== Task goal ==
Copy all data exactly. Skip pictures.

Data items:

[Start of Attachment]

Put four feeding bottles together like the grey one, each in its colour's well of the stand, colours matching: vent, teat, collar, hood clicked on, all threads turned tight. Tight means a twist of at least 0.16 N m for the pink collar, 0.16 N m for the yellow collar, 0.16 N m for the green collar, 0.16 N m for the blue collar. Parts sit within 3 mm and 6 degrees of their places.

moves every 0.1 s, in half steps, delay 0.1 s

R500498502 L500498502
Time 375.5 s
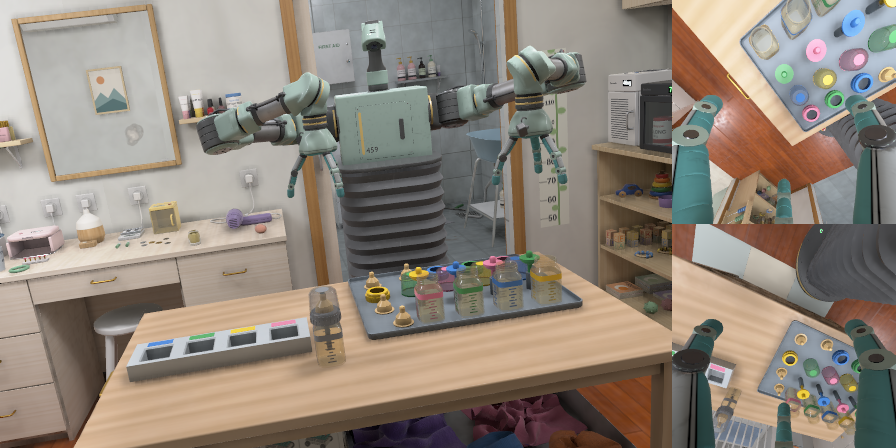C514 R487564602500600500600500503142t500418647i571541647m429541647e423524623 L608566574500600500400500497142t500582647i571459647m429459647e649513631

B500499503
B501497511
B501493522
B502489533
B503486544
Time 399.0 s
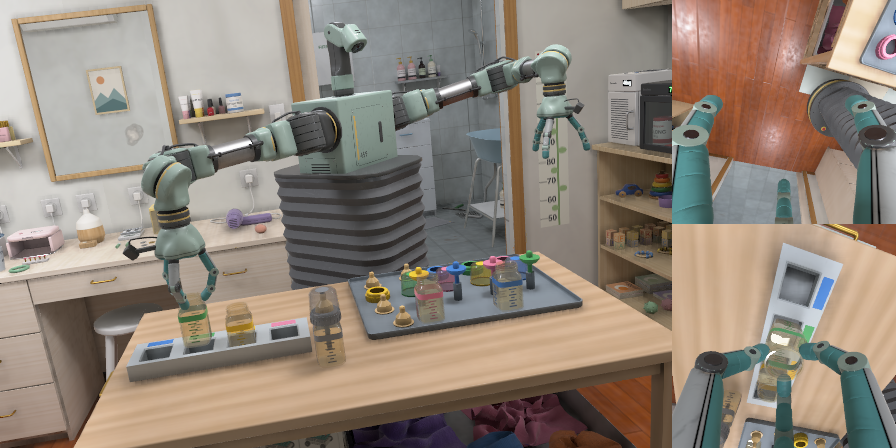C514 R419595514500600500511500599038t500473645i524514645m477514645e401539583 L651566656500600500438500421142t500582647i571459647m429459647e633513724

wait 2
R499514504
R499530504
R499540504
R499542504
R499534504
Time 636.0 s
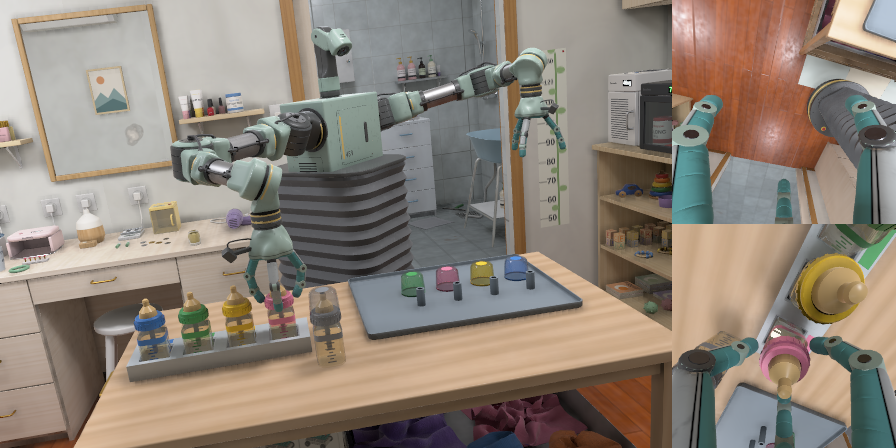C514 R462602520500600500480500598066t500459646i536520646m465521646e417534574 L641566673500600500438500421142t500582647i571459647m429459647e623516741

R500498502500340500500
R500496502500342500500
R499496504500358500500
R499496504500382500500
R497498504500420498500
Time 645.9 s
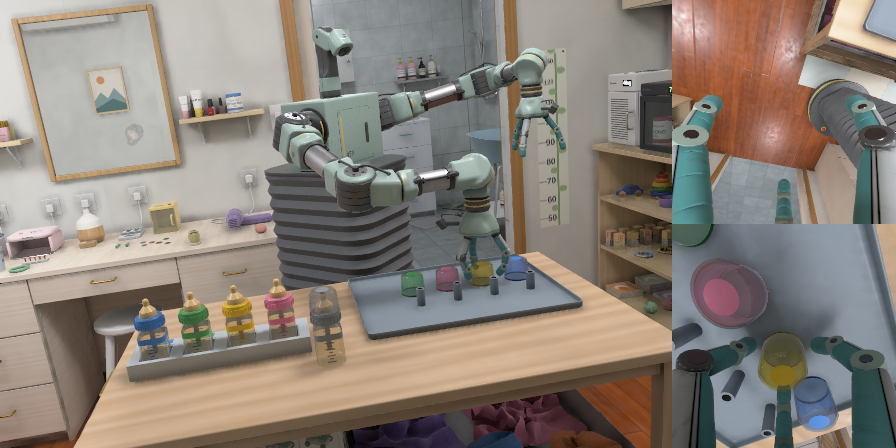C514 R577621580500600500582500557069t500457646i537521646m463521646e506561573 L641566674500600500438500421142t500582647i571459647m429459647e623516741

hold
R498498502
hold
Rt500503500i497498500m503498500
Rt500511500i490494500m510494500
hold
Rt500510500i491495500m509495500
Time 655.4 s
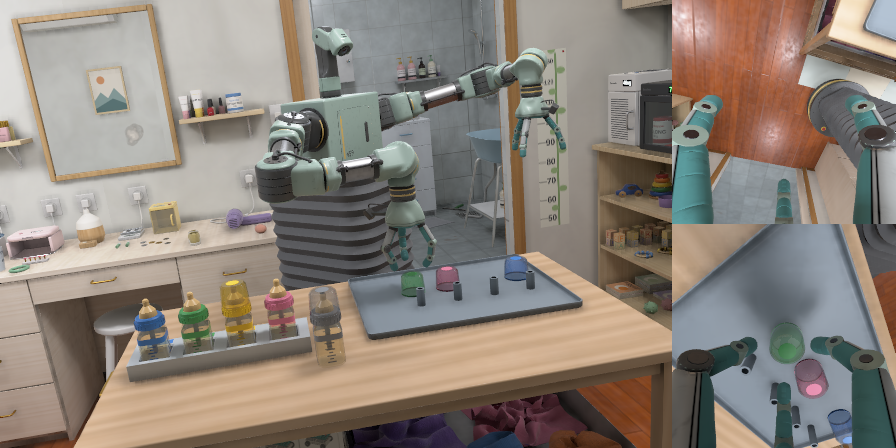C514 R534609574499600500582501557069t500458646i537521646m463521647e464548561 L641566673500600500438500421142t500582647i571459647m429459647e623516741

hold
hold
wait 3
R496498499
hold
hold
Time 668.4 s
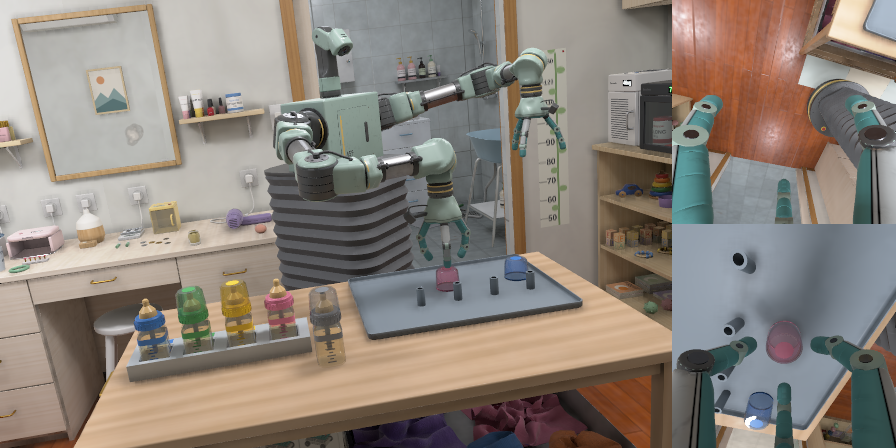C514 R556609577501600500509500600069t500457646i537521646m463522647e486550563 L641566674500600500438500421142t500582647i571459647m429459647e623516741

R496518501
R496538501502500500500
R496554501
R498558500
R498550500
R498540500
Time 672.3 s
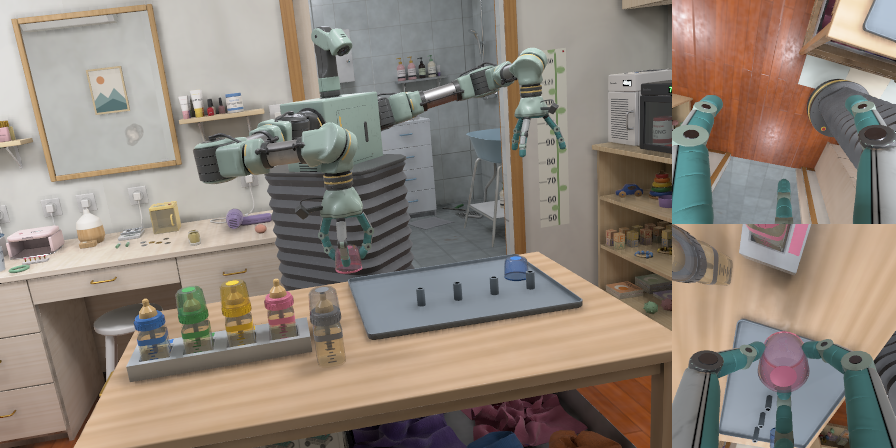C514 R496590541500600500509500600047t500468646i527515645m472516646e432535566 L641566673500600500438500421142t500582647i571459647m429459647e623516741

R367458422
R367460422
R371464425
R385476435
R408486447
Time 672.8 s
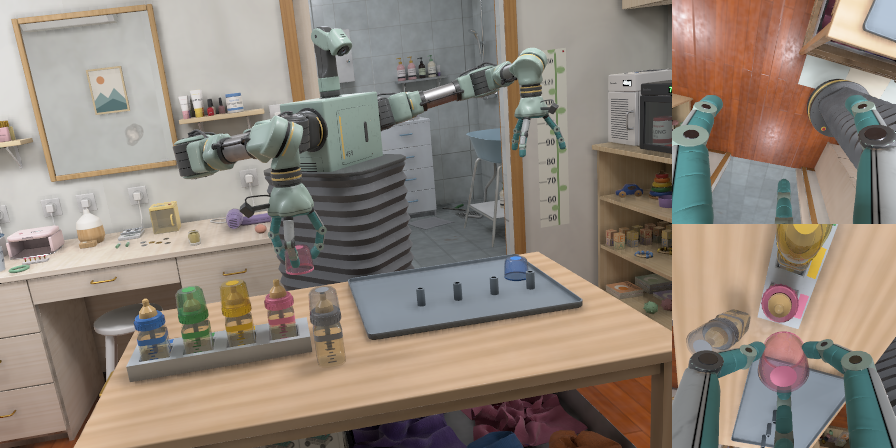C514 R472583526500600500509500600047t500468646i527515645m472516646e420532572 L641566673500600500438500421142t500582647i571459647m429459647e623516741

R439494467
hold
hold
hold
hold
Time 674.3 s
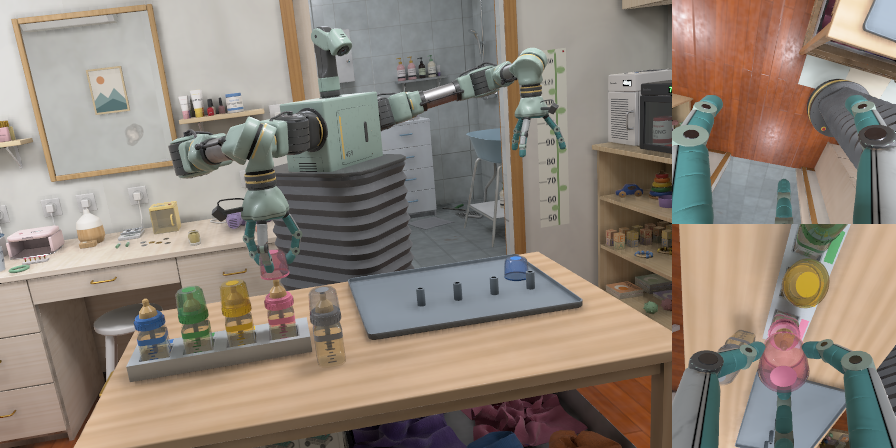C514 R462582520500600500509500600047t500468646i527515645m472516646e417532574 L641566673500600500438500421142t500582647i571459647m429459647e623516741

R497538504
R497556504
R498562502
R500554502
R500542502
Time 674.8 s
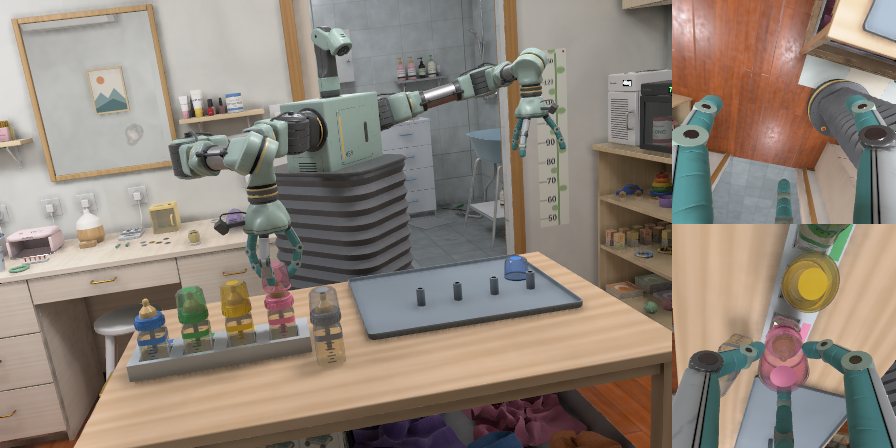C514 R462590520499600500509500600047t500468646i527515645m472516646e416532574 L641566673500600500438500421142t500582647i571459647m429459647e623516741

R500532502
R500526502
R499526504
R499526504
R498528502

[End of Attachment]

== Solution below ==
Put four feeding bottles together like the grey one, each in its colour's well of the stand, colours matching: vent, teat, collar, hood clicked on, all threads turned tight. Tight means a twist of at least 0.16 N m for the pink collar, 0.16 N m for the yellow collar, 0.16 N m for the green collar, 0.16 N m for the blue collar. Parts sit within 3 mm and 6 degrees of their places.

moves every 0.1 s, in half steps, delay 0.1 s

R500498502 L500498502
Time 375.5 s
C514 R487564602500600500600500503142t500418647i571541647m429541647e423524623 L608566574500600500400500497142t500582647i571459647m429459647e649513631

B500499503
B501497511
B501493522
B502489533
B503486544
Time 399.0 s
C514 R419595514500600500511500599038t500473645i524514645m477514645e401539583 L651566656500600500438500421142t500582647i571459647m429459647e633513724

wait 2
R499514504
R499530504
R499540504
R499542504
R499534504
Time 636.0 s
C514 R462602520500600500480500598066t500459646i536520646m465521646e417534574 L641566673500600500438500421142t500582647i571459647m429459647e623516741

R500498502500340500500
R500496502500342500500
R499496504500358500500
R499496504500382500500
R497498504500420498500
Time 645.9 s
C514 R577621580500600500582500557069t500457646i537521646m463521646e506561573 L641566674500600500438500421142t500582647i571459647m429459647e623516741

hold
R498498502
hold
Rt500503500i497498500m503498500
Rt500511500i490494500m510494500
hold
Rt500510500i491495500m509495500
Time 655.4 s
C514 R534609574499600500582501557069t500458646i537521646m463521647e464548561 L641566673500600500438500421142t500582647i571459647m429459647e623516741

hold
hold
wait 3
R496498499
hold
hold
Time 668.4 s
C514 R556609577501600500509500600069t500457646i537521646m463522647e486550563 L641566674500600500438500421142t500582647i571459647m429459647e623516741

R496518501
R496538501502500500500
R496554501
R498558500
R498550500
R498540500
Time 672.3 s
C514 R496590541500600500509500600047t500468646i527515645m472516646e432535566 L641566673500600500438500421142t500582647i571459647m429459647e623516741

R367458422
R367460422
R371464425
R385476435
R408486447
Time 672.8 s
C514 R472583526500600500509500600047t500468646i527515645m472516646e420532572 L641566673500600500438500421142t500582647i571459647m429459647e623516741

R439494467
hold
hold
hold
hold
Time 674.3 s
C514 R462582520500600500509500600047t500468646i527515645m472516646e417532574 L641566673500600500438500421142t500582647i571459647m429459647e623516741

R497538504
R497556504
R498562502
R500554502
R500542502
Time 674.8 s
C514 R462590520499600500509500600047t500468646i527515645m472516646e416532574 L641566673500600500438500421142t500582647i571459647m429459647e623516741

R500532502
R500526502
R499526504
R499526504
R498528502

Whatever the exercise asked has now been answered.